Data show an increase in biovolume soon after oxygenation events by more than 100-fold and a moderate correlation between atmospheric oxygen and maximum body size later in the geological record.[13] The large size of many arthropods in the Carboniferous period, when the oxygen concentration in the atmosphere reached 35%, has been attributed to the limiting role of diffusion in these organisms' metabolism.[14] But J.B.S. Haldane's essay[15] points out that it would only apply to insects. However, the biological basis for this correlation is not firm, and many lines of evidence show that oxygen concentration is not size-limiting in modern insects.[9] Ecological constraints can better explain the diminutive size of post-Carboniferous dragonflies – for instance, the appearance of flying competitors such as pterosaurs, birds, and bats.[9]

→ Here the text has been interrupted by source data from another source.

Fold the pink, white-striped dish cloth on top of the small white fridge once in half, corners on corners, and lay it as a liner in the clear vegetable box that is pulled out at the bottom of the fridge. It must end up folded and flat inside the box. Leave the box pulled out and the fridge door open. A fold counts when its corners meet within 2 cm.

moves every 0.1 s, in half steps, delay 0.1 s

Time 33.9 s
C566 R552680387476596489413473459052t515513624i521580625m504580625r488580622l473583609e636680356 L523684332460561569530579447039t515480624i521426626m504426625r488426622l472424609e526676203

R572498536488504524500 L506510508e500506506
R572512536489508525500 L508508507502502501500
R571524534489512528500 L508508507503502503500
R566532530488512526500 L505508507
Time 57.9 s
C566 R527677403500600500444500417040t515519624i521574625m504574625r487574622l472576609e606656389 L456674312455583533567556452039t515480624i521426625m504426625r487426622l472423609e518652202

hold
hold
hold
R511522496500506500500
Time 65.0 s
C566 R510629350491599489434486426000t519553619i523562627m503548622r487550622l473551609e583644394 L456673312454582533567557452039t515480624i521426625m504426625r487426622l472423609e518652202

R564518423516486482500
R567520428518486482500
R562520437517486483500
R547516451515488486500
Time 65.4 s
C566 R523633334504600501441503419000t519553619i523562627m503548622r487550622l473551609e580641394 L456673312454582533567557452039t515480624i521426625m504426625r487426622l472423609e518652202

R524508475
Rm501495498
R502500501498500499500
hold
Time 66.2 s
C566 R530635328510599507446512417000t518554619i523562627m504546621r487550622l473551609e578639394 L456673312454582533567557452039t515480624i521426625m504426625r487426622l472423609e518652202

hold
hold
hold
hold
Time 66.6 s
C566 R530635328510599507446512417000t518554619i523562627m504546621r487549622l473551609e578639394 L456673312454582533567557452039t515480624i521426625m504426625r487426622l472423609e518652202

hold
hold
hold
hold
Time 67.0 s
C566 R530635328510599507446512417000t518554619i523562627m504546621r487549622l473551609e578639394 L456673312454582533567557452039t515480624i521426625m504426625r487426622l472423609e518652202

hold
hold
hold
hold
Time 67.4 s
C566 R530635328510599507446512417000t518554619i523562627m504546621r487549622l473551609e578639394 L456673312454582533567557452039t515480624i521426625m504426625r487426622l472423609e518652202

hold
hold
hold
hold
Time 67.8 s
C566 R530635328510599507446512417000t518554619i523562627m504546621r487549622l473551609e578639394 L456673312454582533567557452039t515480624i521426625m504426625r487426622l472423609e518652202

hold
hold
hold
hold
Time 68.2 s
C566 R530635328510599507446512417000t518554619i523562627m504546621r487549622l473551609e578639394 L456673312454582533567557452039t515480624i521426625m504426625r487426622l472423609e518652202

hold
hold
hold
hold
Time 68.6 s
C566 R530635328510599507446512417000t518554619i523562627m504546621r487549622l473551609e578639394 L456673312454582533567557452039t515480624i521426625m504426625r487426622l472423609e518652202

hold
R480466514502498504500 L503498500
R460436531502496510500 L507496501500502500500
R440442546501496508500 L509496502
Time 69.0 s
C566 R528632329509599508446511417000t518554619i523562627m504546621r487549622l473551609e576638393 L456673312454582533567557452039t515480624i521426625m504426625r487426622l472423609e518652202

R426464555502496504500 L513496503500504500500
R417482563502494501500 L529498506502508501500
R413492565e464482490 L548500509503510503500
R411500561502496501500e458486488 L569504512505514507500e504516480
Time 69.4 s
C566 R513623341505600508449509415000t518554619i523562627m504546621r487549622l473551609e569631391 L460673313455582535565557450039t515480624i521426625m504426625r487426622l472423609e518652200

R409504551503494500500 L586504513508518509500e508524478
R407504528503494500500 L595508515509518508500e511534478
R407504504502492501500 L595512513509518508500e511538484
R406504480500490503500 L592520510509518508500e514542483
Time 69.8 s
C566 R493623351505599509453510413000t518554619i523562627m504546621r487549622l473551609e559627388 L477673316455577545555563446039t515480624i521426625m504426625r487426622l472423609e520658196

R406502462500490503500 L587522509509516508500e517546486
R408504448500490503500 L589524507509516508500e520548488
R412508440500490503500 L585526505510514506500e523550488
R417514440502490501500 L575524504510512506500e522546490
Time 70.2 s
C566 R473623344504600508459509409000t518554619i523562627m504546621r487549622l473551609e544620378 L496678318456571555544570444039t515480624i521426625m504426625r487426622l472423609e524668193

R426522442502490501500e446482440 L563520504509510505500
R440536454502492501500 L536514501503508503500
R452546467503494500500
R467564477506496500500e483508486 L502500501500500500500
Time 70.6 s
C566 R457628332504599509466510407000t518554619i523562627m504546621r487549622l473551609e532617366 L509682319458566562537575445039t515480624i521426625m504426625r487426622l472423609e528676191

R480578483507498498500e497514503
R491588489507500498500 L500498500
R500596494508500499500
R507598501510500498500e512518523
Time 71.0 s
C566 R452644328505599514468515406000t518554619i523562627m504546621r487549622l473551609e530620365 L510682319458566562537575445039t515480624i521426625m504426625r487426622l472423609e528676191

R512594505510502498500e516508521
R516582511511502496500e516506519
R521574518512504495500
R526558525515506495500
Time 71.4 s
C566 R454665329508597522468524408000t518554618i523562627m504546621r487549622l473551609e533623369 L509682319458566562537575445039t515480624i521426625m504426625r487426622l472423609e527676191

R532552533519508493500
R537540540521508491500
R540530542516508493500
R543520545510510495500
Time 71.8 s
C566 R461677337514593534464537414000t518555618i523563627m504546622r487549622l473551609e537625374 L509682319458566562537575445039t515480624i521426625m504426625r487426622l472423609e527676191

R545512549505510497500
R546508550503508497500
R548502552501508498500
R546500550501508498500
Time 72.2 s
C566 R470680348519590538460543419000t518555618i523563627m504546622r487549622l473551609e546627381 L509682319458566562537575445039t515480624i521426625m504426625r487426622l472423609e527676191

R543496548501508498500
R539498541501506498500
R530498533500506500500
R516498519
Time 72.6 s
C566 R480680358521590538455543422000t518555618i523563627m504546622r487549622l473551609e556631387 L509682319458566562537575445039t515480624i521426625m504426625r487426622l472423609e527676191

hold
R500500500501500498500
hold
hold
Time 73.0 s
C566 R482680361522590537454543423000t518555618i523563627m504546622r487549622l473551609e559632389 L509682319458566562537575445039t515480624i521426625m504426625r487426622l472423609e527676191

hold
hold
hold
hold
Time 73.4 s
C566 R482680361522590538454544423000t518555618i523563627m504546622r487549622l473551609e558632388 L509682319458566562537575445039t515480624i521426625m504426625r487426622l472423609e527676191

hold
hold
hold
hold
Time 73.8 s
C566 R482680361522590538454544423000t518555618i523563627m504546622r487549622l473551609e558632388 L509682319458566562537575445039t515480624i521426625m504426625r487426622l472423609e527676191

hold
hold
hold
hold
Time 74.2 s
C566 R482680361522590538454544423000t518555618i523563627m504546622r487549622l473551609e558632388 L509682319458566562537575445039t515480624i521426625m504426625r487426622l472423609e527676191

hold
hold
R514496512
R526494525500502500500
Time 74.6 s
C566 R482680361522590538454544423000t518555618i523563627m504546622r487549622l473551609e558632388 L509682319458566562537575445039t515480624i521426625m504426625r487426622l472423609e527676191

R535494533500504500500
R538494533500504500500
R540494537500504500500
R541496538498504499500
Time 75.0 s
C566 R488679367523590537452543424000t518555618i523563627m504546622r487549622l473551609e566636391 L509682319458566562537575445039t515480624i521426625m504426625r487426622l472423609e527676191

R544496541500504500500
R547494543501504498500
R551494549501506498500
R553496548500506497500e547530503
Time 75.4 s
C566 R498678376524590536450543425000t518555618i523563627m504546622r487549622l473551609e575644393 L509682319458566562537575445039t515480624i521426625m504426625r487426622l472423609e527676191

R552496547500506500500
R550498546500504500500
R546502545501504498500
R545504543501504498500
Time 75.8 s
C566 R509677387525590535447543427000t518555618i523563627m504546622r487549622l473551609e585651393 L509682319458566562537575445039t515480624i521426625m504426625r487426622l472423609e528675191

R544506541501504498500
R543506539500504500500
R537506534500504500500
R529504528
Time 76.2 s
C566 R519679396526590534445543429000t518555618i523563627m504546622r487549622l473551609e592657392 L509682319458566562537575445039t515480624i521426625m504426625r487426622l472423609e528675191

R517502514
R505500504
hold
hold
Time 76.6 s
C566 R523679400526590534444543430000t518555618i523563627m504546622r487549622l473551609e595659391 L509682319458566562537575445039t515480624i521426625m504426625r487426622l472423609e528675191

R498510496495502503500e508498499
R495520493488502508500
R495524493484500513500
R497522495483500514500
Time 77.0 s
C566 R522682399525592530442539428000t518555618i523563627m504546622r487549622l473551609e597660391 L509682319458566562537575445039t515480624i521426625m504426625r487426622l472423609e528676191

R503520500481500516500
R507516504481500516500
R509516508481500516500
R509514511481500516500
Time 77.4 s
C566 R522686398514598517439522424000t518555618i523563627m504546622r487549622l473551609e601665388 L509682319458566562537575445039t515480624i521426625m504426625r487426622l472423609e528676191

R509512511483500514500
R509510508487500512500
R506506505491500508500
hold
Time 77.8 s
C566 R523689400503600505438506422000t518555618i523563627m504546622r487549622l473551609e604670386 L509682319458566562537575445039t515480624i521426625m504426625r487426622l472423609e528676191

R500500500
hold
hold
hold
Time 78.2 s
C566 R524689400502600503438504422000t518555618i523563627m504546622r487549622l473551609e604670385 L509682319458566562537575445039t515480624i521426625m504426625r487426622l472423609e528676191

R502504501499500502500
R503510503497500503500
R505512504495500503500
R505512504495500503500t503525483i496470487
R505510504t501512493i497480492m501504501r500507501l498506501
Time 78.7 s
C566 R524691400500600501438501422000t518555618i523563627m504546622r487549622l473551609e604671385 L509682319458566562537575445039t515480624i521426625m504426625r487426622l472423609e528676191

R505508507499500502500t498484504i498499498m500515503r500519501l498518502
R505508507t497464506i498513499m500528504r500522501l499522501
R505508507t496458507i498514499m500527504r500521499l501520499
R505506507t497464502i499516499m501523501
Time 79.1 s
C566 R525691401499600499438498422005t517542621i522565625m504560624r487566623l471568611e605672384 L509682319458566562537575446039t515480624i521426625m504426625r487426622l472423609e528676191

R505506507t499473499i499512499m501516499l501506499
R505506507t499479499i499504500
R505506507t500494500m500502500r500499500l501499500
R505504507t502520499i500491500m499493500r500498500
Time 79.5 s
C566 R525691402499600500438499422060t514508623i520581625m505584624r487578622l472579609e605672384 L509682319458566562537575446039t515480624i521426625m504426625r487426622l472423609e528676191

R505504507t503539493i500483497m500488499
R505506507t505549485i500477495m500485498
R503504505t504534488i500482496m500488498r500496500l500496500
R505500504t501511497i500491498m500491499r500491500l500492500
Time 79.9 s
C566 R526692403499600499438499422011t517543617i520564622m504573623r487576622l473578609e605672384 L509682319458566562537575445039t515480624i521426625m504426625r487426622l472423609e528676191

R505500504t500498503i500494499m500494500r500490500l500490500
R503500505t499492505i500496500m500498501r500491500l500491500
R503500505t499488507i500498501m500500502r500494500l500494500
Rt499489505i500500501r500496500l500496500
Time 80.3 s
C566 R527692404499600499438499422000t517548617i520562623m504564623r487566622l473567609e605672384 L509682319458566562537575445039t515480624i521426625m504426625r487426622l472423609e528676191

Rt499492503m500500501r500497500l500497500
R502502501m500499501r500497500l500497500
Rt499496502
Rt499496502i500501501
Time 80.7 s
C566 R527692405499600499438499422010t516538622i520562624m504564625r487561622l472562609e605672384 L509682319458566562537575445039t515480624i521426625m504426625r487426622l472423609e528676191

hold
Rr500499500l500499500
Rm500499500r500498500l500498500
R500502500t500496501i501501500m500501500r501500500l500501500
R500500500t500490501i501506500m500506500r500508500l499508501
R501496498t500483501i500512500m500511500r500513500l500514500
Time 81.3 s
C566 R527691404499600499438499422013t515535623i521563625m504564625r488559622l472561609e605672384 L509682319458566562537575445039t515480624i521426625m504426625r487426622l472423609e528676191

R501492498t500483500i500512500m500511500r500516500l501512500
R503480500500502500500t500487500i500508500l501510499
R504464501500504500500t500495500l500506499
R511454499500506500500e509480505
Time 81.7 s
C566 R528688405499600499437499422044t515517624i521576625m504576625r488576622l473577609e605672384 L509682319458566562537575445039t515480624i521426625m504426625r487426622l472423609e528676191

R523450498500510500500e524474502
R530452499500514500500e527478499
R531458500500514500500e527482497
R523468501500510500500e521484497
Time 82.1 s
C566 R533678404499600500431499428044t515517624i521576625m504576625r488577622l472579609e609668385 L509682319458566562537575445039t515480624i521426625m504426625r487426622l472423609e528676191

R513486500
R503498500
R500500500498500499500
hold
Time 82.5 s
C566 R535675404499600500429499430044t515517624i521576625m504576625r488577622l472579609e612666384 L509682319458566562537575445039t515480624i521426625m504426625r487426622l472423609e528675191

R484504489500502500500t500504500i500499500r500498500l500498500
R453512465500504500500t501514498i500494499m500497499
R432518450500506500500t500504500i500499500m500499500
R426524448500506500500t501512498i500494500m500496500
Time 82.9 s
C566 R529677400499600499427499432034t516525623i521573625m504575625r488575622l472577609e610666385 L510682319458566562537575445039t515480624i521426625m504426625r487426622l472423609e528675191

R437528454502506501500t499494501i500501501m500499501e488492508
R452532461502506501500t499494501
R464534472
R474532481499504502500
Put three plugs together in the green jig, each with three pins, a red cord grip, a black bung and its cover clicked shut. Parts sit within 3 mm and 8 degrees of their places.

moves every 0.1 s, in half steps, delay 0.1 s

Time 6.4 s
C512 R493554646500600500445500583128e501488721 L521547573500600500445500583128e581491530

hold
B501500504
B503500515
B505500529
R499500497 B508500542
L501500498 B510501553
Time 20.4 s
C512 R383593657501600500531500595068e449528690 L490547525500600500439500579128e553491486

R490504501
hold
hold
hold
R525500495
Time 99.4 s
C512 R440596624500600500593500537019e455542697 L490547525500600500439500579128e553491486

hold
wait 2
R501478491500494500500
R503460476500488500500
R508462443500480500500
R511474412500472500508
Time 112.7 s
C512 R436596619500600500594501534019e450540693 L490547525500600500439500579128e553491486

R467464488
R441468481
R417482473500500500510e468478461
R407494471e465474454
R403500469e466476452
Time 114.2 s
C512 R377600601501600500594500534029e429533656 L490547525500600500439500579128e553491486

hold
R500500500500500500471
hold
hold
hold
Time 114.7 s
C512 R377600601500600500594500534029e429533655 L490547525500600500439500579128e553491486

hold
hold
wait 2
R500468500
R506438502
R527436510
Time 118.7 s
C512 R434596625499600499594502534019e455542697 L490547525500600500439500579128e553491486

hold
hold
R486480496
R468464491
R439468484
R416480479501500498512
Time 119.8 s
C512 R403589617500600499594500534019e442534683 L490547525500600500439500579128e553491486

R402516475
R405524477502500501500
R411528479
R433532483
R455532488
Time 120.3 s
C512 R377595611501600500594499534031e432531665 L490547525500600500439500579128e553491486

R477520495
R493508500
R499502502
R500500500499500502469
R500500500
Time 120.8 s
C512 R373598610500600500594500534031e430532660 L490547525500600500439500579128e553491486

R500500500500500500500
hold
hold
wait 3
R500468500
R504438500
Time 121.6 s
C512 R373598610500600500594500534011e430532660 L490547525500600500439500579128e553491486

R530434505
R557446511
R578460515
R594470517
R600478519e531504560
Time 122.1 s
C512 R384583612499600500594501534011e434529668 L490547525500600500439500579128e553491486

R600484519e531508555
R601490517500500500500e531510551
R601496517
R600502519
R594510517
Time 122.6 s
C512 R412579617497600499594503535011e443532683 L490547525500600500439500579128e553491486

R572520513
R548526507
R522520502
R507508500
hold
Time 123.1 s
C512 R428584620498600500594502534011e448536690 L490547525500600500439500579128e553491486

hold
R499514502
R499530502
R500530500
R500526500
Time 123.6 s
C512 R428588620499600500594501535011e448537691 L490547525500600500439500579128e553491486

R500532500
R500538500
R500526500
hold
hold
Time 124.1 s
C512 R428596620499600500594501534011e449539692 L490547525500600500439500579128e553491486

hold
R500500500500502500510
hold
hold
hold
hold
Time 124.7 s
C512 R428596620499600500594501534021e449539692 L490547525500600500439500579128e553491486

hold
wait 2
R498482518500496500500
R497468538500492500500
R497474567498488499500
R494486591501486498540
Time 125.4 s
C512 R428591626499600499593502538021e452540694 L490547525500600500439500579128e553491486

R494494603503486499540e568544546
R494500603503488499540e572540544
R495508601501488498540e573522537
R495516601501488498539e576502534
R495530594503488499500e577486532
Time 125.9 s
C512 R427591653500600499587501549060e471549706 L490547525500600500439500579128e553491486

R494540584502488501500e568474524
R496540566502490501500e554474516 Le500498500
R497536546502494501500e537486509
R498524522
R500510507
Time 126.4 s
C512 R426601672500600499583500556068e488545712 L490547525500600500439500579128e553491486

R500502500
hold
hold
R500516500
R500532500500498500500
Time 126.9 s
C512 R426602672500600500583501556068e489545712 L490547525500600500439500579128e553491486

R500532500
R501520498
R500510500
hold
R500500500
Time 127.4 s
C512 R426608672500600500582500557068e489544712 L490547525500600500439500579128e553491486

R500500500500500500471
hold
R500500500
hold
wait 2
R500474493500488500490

Rising oxygen concentrations have been cited as one of several drivers for evolutionary diversification, although the physiological arguments behind such arguments are questionable, and a consistent pattern between oxygen concentrations and the rate of evolution is not clearly evident.[9] The most celebrated link between oxygen and evolution occurred at the end of the last of the Snowball Earth glaciations, where complex multicellular life is first found in the fossil record. Under low oxygen concentrations and before the evolution of nitrogen fixation, biologically-available nitrogen compounds were in limited supply,[16] and periodic "nitrogen crises" could render the ocean inhospitable to life.[9] Significant concentrations of oxygen were just one of the prerequisites for the evolution of complex life.[9] Models based on uniformitarian principles (i.e. extrapolating present-day ocean dynamics into deep time) suggest that such a concentration was only reached immediately before metazoa first appeared in the fossil record.[9] Further, anoxic or otherwise chemically "inhospitable" oceanic conditions that resemble those supposed to inhibit macroscopic life re-occurred at intervals through the early Cambrian, and also in the late Cretaceous – with no apparent effect on lifeforms at these times.[9] This might suggest that the geochemical signatures found in ocean sediments reflect the atmosphere in a different way before the Cambrian – perhaps as a result of the fundamentally different mode of nutrient cycling in the absence of planktivory.[7][9]
An oxygen-rich atmosphere can release phosphorus and iron from rock, by weathering, and these elements then become available for sustenance of new species whose metabolisms require these elements as oxides.[2]